Cruiserweight: Mairis Briedis won the second World Boxing Super Series at 200 lbs. and laid his claim to history’s throne with a masterful performance against the dangerous Yuniel Dorticos. While only one sanctioning body belt was on the line, the consensus was these were the top two in class since former king Oleksandr Usyk moved on to heavyweight. Briedis must now decide if there is better business for him higher on the scale.
Light Heavyweight: The interim claim to the WBA belt changed hands when Robin Krasniqi blitzed Dominic Boesel. Krasniqi would have to defeat Dmitry Bivol to stake a more serious claim to the WBA strap.
Super Middleweight: David Benevidez is good at winning the WBC belt at 168 lbs. He’s also good at losing it outside the ring. Failure to make weight cost Benevidez in August but he stayed undefeated. David Morrell picked up an interim WBA belt in August as well.
Jr. Middleweight: While it wasn’t quite a consensus 1-2 fight going in, Jermell Charlo-Jeison Rosario represented the culmination of an unofficial process of elimination. With respect to WBO titlist Patrick Texieria, he still doesn’t have the sort of wins against the best in class Charlo or Rosario did going into their clash. Charlo’s memorable, nuclear body shot gave him three alphabet straps and the right to call himself history’s champion. A new lineage starts with him.

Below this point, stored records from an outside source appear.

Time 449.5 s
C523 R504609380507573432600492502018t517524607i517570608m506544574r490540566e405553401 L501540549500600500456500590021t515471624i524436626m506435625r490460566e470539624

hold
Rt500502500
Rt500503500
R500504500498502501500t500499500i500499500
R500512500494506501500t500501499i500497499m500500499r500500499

Welterweight: The big guns are still in the holster for a few more weeks but Yordenis Ugas picked up the primary WBA sub-title in September and Jamal James won the interim strap in August. It was a good string for WBA fees collection.
Lightweight: We have a new lightweight king. Dominating the first half with better speed, activity, a long jab, and some hammering body shots, Teofimo Lopez set the table for a career making win over Vasyl Lomachenko. The WBC’s silly ‘franchise’ tag is the same thing as the WBA ‘super’ label, then the franchise champ is their real champ and Lopez has all the hardware that matters. When one goes to the WBC website, the champion at the top of the page is Devin Haney. If belts matter, there is a way to work that out. Lopez is the champ that counts at 135 regardless.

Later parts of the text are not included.